Thanks for pointing me to some good articles. Unfortunately, I have already
read Holger's and my main concern is computational efficiency. The buzzword
on this list regarding efficient code is "vectorization". I am, frankly,
surprised that there is a way to vectorize analysis of complex models but
not to extract p values from them. Dieter's reply points one towards using
lapply, which in my experience allows for compact code but not an increase
in efficiency (one of Holger's examples demonstrates this). Anyway, I cannot
see how to go from Holger's fairly simple examples to one that involves a
complex model with several factors and interactions.

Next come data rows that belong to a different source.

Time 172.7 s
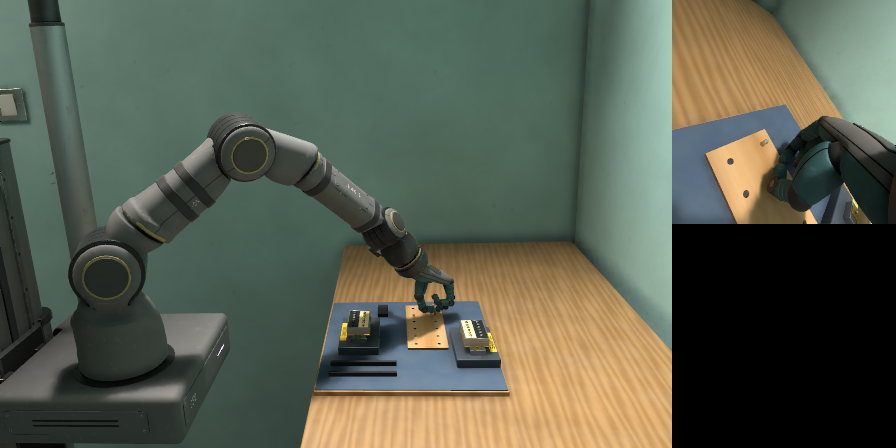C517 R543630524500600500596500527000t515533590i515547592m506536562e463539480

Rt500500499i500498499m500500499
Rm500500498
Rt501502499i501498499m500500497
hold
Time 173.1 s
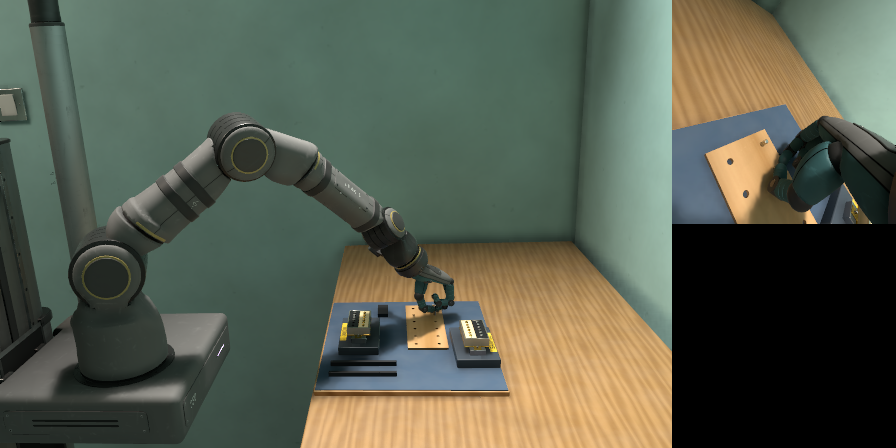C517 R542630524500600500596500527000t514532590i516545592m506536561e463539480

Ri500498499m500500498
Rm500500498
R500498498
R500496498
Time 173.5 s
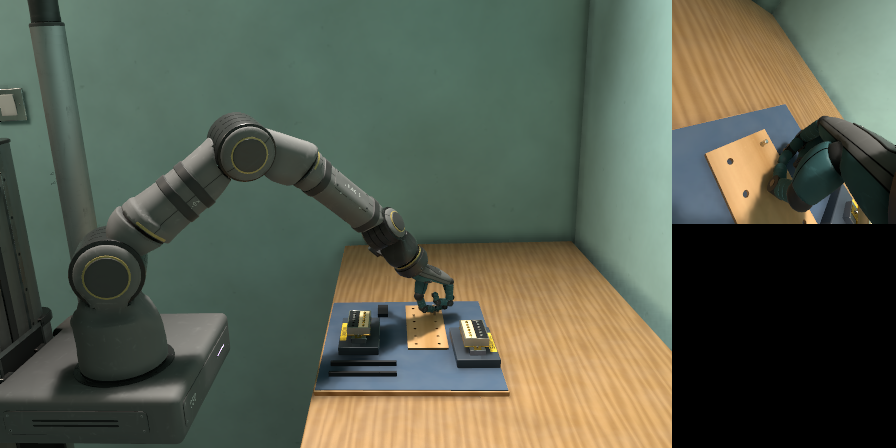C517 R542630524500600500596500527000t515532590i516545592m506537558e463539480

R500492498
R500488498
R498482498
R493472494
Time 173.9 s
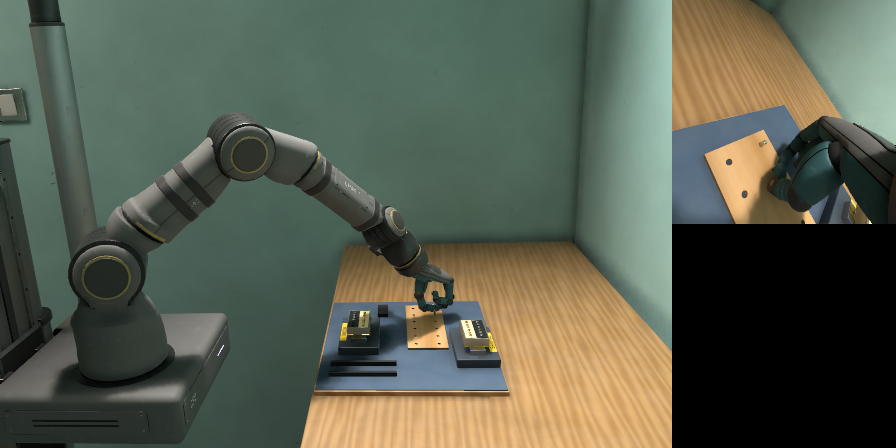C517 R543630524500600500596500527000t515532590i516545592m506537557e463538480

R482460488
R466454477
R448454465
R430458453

Limma, which does provide p values if contrasts are used, is blindingly fast
but I believe Gordon Smyth has hard-coded most of this excellent package in
C. I was hoping to achieve something similar without the use of the
moderated t-statistics that Limma uses.

Looks like I am stuck using loops with mcapply. Thank goodness for my
Corei7!

Mark

Mark W. Kimpel MD  ** Neuroinformatics ** Dept. of Psychiatry
Indiana University School of Medicine

15032 Hunter Court, Westfield, IN  46074

(317) 490-5129 Work, & Mobile & VoiceMail
(317) 399-1219 Skype No Voicemail please


On Sun, Mar 7, 2010 at 2:08 PM, hadley wickham <h.wick...@gmail.com> wrote:

> Hi Mark,
>
> If efficiency is a concern you might want to read "Computing Thousands
> of Test Statistics Simultaneously in R" by Holger Schwender and Tina
> Müller, http://stat-computing.org/newsletter/issues/scgn-18-1.pdf.
>
> If you just want to do it, see the examples in
> http://had.co.nz/plyr/plyr-intro-090510.pdf.
>
> Hadley
>
> On Sun, Mar 7, 2010 at 7:03 PM, Mark Kimpel <mwkim...@gmail.com> wrote:
> > Is it possible to vectorize anova over the output of a vectorized lm?  I
> > have a gene expression matrix with each row being a gene and columns for
> > samples. There are several factors with interactions. I can get p values
> by
> > looping over the matrix with lm and anova, but I would like to make this
> as
> > computationally efficient as possible. I am able to vectorize the lm
> > command, but when I try to use anova on the resultant model object I get
> > just one anova result.
> >
> > Is what I want to do possible? And, yes, I am quite conversant with Limma
> > and other BioC packages, I have my reasons for wanting to use lm and
> anova.
> >
> > Thanks,
> >
> > Mark
> > Mark W. Kimpel MD  ** Neuroinformatics ** Dept. of Psychiatry
> > Indiana University School of Medicine
> >
> > 15032 Hunter Court, Westfield, IN  46074
> >
> > (317) 490-5129 Work, & Mobile & VoiceMail
> > (317) 399-1219 Skype No Voicemail please
> >
> >        [[alternative HTML version deleted]]
> >
> > ______________________________________________
> > R-help@r-project.org mailing list
> > https://stat.ethz.ch/mailman/listinfo/r-help
> > PLEASE do read the posting guide
> http://www.R-project.org/posting-guide.html
> > and provide commented, minimal, self-contained, reproducible code.
> >
>
>
>
> --
> Assistant Professor / Dobelman Family Junior Chair
> Department of Statistics / Rice University
> http://had.co.nz/
>

        [[alternative HTML version deleted]]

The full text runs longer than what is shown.